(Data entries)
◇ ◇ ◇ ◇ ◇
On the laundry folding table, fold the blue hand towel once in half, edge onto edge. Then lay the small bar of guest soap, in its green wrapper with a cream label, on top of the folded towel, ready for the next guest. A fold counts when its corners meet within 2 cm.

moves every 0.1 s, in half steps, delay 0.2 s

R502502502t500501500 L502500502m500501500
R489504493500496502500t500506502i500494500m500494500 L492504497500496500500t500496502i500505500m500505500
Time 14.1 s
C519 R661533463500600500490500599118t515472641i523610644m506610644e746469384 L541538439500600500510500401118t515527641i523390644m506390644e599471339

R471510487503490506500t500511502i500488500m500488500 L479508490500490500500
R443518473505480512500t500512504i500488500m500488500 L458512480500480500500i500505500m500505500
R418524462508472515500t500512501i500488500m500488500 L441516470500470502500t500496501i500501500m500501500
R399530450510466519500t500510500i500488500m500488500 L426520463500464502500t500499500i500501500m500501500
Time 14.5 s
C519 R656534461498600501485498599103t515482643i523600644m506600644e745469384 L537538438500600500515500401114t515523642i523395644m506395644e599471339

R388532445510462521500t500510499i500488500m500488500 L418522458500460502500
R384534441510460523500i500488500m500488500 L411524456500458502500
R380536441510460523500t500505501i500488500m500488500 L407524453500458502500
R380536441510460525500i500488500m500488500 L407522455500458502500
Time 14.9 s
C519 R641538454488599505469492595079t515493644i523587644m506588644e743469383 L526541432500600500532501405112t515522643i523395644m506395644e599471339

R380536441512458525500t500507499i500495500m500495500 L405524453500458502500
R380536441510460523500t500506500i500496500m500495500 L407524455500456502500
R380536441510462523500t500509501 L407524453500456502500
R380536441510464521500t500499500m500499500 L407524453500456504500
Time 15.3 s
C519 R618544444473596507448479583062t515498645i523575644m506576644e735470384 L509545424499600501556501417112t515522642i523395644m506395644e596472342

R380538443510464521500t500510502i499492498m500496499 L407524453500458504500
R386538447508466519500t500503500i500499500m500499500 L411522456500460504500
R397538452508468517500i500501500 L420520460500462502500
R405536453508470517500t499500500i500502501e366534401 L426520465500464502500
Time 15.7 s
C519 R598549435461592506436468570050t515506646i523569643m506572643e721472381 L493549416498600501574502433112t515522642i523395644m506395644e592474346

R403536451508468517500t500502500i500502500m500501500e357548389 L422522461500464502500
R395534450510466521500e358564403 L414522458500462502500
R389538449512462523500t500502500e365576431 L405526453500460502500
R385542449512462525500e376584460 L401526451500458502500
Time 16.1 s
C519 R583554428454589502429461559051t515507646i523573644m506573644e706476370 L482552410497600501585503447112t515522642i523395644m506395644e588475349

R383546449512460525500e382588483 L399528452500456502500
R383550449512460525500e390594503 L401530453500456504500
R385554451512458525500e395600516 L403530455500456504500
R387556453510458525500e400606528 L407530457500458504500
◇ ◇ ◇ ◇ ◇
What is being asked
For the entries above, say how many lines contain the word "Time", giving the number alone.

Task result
6